After reading about the state of global discussions, I can only hope we are raising a new generation of crack negotiators -- we are going to need them. This is Model UN in real-life, complete with alliances, draft positions, and endless editing and re-editing of texts to gain buy-in. (As just one example, see here.)
I am going to very briefly summarize what’s going on at the global level, since I think it’s interesting and important. It makes me wonder: If the US were as committed a climate leader as Europe, how different would things be? I hope we can begin to answer that question in a year.
Brief backstory
The first “Conference of Parties” (COP1), the UN-sponsored convention on climate, was held in Berlin in 1995. The one held last month in Madrid was the 25th such conference, COP25.
Two years after COP1, in 1997, the Kyoto Protocol was hammered out with emissions agreements and a structure for trading emissions credits. But many countries did not participate (e.g., US, China, India), in part due to a legally binding structure that assessed penalties for missing emissions targets.
In 2009, the Copenhagen Accord resulted in the creation of a “Green Climate Fund” to help vulnerable and developing countries adapt to the changing climate. Initial commitments were made to the tune of about $10 billion by 2014.
In 2015, the Paris Agreement was hammered out, involving nearly all countries due to a much more flexible structure than Kyoto. Commitments to reduce emissions are voluntary and can take a variety of forms. But all parties agree on the severity of the problem, and agree to share data on emissions and to re-evaluate or at least re-communicate commitments every 5-10 years.
What are the Paris commitments?
To give you a sense of the flexibility provided, here are some of the pledges for Paris (all can be found here).

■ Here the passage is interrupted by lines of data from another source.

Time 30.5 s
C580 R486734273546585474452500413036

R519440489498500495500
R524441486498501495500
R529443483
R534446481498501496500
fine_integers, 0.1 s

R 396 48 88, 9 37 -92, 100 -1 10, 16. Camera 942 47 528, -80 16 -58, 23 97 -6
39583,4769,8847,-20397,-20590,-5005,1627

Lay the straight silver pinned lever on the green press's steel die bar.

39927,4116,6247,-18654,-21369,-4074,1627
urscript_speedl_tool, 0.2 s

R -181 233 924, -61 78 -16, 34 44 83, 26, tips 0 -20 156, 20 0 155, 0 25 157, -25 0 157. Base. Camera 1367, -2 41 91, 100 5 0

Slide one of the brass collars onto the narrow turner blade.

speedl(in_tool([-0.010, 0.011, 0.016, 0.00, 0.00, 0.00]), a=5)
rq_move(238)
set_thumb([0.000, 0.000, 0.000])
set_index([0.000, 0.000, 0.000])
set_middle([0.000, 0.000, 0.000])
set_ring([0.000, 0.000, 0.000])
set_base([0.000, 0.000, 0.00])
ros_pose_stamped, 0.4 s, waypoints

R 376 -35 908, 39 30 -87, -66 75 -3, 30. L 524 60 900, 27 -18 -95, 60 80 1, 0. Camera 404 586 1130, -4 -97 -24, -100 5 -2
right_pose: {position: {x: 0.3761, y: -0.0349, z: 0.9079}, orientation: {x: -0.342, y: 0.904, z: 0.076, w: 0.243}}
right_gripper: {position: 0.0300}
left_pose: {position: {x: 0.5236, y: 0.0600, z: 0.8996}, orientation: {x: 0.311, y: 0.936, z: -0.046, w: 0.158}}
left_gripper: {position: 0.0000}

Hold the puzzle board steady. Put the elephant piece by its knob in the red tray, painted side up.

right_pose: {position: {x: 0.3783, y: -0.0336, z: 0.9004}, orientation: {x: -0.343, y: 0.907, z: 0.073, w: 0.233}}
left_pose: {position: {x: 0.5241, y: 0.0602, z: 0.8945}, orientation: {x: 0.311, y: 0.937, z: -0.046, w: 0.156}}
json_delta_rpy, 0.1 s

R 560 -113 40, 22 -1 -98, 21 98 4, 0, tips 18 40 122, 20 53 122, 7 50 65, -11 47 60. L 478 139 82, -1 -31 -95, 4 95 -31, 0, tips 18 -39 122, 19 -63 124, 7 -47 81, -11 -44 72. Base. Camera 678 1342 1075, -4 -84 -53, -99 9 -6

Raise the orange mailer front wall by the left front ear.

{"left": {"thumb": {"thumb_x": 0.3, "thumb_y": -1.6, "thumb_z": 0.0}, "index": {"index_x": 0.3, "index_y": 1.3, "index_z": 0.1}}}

- US: By 2025, reduce greenhouse gas emissions by 26-28% from 2005
- EU: By 2030, reduce greenhouse gas emissions by 40% from 1990
- China: By 2030, hit peak emissions, and cut emissions per GDP by 60-65% from 2005
- India: By 2030, reduce greenhouse gas emissions per GDP by 33-35% from 2005
Note that India is not promising to reduce greenhouse gas emissions, just the intensity of its economic growth. Similarly, China is focused on growing GDP and limiting emissions within that context.
Are the Paris pledges enough?
Goals of the Madrid talks
No, the pledges are not enough, which is why a key aspect of the Paris agreement is to re-evaluate and hopefully ratchet up the pledges every 5-10 years.
The science is clear now that there is a big gap between what countries have pledged and what we need to stay below 1.5 C or even 2 C in warming. A recent UN report on the emissions gap states: “Dramatic strengthening of the NDCs (pledges) is needed in 2020. Countries must increase their NDC ambitions threefold to achieve the well below 2°C goal and more than fivefold to achieve the 1.5°C goal”. The current pledges, if all were met, get us to between 2.7 C and 3.7 C warming (an average of 5.8 F) by 2100. One of the primary goals of the December talks in Madrid was to encourage countries to increase their pledges.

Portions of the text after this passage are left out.